One chapter might tell a story about Shields' teen years, or another support facts that his father's quite the stud, while another does nothing but quote statistics. Whether a reader will like this roundabout tactic probably largely depends on the reader's life, age, and gender. The description of Shields' father sowing-oats lifestyle might turn off a woman in her 30s. However, I can relate to some of Shields' writing as a fellow parent. He discusses living and thinking as a father.

Though Shields explores the father-son relationship, it won't tap a female reader's memories much as it would a male's. I recently lost my own father and had a great relationship with him. This book didn't compel me to think about our times together. However, men past their 30s might recall their relationships with their fathers or see hope for them as they age.
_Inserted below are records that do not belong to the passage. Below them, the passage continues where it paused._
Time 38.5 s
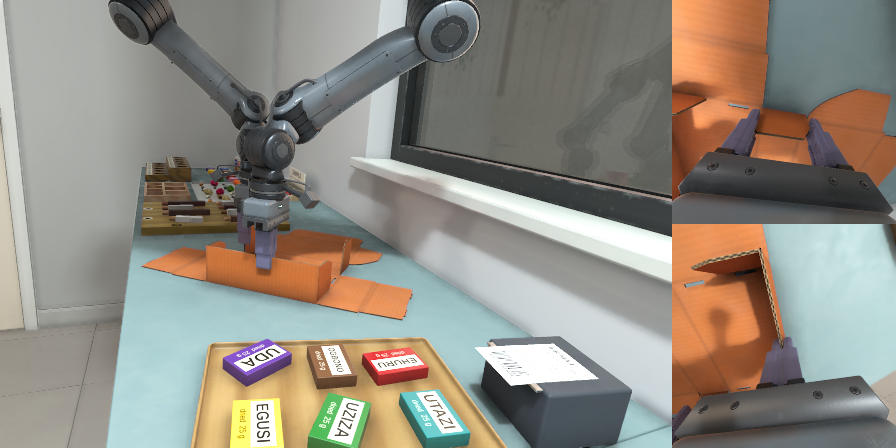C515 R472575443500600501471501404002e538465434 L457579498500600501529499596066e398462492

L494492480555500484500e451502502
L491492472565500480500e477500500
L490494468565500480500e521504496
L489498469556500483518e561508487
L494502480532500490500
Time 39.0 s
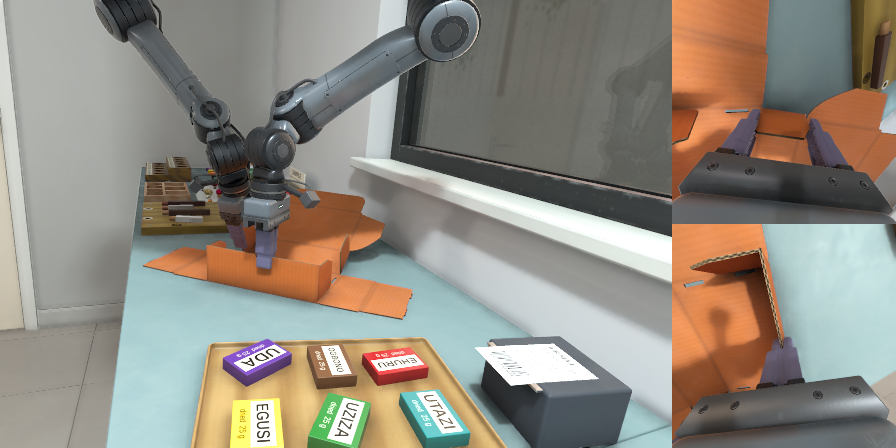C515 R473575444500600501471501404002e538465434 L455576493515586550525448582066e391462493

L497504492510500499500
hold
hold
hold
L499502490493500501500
Sometimes the reader will think, "Who cares?" or "That's fascinating." Sometimes readers will laugh and sometimes readers will turn depressed at the thought of aging and dying. No matter the age, readers will go through a range of emotions in reading this stream of thoughts writing.

Readers wanting to understand the aging process without the scientific-speak might appreciate Shields' approach with its mix of storytelling and giving facts in a flowy way instead of the way a doctor would describe aging. Shields' writing easily captivates, whether or not readers like the contents.

Shields shares embarrassing and personal things about his teen and adult years that many wouldn't share with anyone. This provides readers -- especially men -- with the opportunity to know they aren't alone in experiencing similar situations. As a woman, I know I would appreciate a female sharing such experiences to confirm I'm not the only one who experienced something or felt a certain way about something.

Truth is - whether you'll like Shields' writing depends on your experiences, taste for a non-linear style book, and the flip-flopping between story and statistics. It should please those who'd love to be fly on the wall in a man's life or read about health and living in the same way as a history book, only without the dull educational writing style that tends to appear in many health and history books.

Rating: 3.5 out of 5 stars
2008-05-14
Somewhat interesting and sort of weird
Some fascinating facts, interwoven with his own father-son story. But kind of depressing and weird. I guess he's a little...cerebral for me.
2008-04-29
Enough About Me (and my cat)
When I was a child I witnessed the rapid decline and subsequent death of our 15 year old cat. His fur had became dull and rough, you could feel his spine along his back and the sound of the can opener mustered no more than a careful walk to the kitchen: it became suddenly apparent that this once fat yet graceful kitty no longer had that feline spunk.

Awash in my own childhood vitality (I was the same age then as David Shields's daughter is now), I hadn't in fact noticed my cat getting old. Moreover people seemed always the age they were. My grandparents were old people, my older brother was one of the "big kids" and my parents were Adults: all was static.

20+ years later - yesterday - I was throwing a large paper wad to my 5 year old cat and noticed she got bored of the game after about 3 minutes whereas when she was a kitten, I would get bored of the game after 30. Though the process is terribly slow, this time around I can already tell: my cat is dying. And since she's the same age as me in cat years, that means I'm dying too.

The great thing about The Thing About Life is that David Shields compiles a huge list of fascinating factoids about the body and mixes them with very personal memories in such a way that your mind is constantly abuzz with your own life (or your cat's) and mortality. If I'd had his phone number when reading the book I would have called him up just to chat; the book is like a fantasy joint therapy session to vanquish the very real but quite absurd fear of death. By making death (and decay) real, he makes it infinitely more tolerable and thanks to his maddening yet endearing father, the whole process almost looks fun.